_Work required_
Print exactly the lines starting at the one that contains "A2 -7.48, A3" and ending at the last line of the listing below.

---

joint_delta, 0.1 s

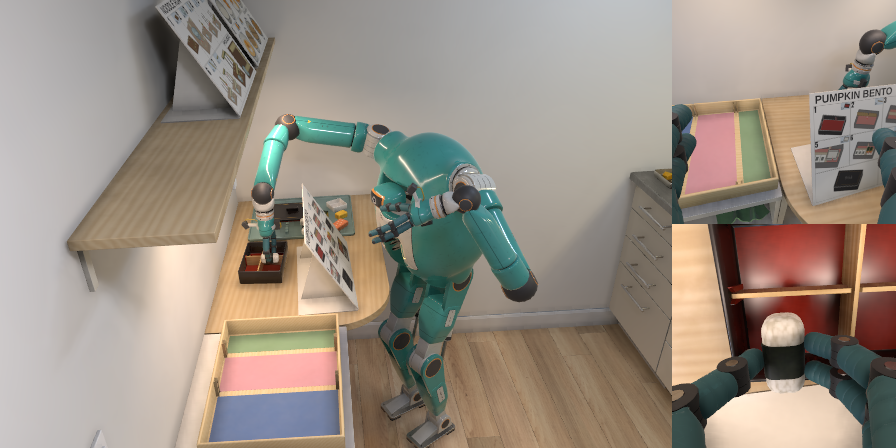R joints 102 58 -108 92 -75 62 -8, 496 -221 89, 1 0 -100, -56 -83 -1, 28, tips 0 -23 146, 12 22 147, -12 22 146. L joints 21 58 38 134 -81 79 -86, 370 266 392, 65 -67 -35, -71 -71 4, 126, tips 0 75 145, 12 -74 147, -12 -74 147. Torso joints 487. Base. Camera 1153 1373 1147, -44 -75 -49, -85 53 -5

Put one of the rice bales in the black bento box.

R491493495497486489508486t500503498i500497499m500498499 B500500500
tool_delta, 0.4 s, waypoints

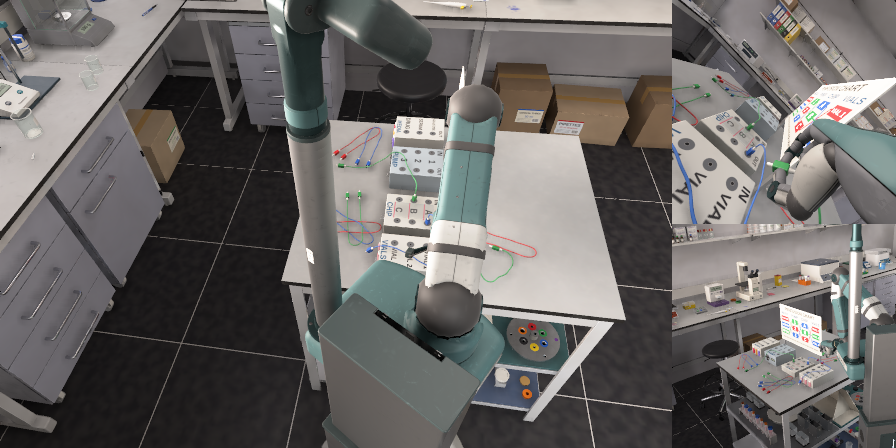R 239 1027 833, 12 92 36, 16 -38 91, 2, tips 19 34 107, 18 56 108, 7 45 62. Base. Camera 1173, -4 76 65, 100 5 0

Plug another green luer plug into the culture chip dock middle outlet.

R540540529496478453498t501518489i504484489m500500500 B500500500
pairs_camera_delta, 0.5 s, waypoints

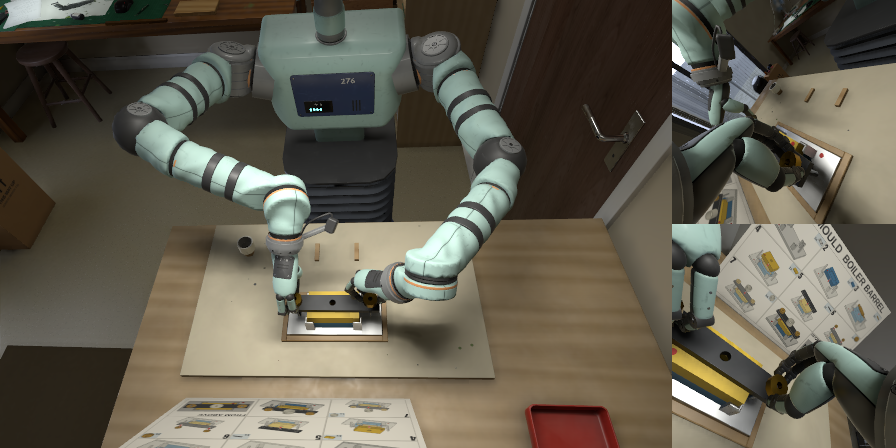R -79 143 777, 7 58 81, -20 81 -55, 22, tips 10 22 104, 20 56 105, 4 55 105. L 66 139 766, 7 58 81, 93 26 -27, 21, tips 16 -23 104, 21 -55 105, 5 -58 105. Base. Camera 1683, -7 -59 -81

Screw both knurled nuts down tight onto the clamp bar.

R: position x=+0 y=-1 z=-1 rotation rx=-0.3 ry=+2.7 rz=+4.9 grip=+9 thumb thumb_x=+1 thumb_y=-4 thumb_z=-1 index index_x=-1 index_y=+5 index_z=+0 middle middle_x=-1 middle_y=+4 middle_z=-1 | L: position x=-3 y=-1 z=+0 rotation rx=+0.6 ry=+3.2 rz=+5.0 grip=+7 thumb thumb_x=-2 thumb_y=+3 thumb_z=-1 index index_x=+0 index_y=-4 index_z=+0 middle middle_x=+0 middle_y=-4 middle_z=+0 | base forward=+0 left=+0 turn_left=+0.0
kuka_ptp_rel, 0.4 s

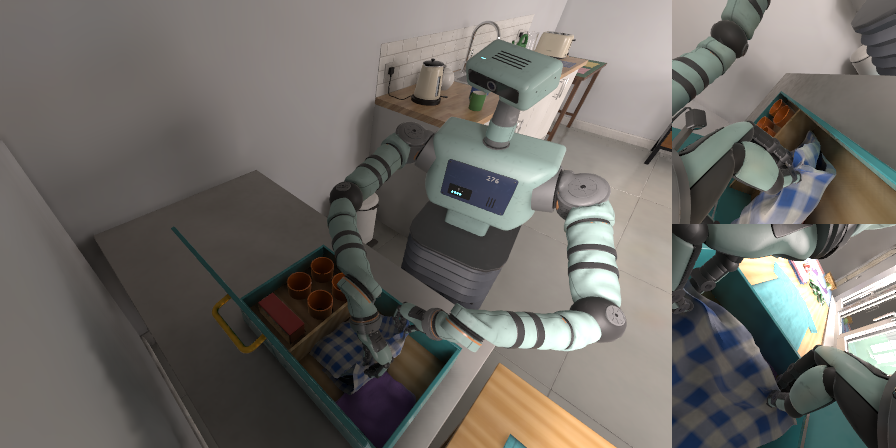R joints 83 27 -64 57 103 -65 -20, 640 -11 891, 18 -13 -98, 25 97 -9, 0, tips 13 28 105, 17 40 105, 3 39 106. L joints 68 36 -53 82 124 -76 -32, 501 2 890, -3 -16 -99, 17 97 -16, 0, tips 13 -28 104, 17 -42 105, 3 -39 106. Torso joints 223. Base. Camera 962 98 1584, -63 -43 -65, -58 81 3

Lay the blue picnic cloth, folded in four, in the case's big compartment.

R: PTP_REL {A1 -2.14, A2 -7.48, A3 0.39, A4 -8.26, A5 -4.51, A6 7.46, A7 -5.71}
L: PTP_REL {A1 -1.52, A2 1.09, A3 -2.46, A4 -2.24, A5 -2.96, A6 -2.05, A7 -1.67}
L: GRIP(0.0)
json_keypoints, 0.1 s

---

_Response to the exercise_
R: PTP_REL {A1 -2.14, A2 -7.48, A3 0.39, A4 -8.26, A5 -4.51, A6 7.46, A7 -5.71}
L: PTP_REL {A1 -1.52, A2 1.09, A3 -2.46, A4 -2.24, A5 -2.96, A6 -2.05, A7 -1.67}
L: GRIP(0.0)
json_keypoints, 0.1 s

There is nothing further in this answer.